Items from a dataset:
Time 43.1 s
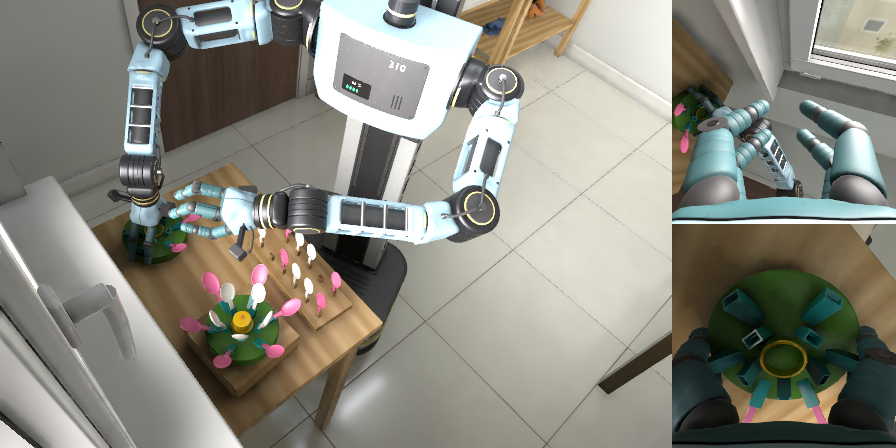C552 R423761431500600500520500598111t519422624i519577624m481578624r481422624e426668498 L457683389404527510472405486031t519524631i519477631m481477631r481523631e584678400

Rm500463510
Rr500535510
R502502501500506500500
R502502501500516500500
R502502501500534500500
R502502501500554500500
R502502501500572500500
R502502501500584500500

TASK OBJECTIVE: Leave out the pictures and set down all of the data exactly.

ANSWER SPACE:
Time 43.1 s
C552 R423761431500600500520500598111t519422624i519577624m481578624r481422624e426668498 L457683389404527510472405486031t519524631i519477631m481477631r481523631e584678400

Rm500463510
Rr500535510
R502502501500506500500
R502502501500516500500
R502502501500534500500
R502502501500554500500
R502502501500572500500
R502502501500584500500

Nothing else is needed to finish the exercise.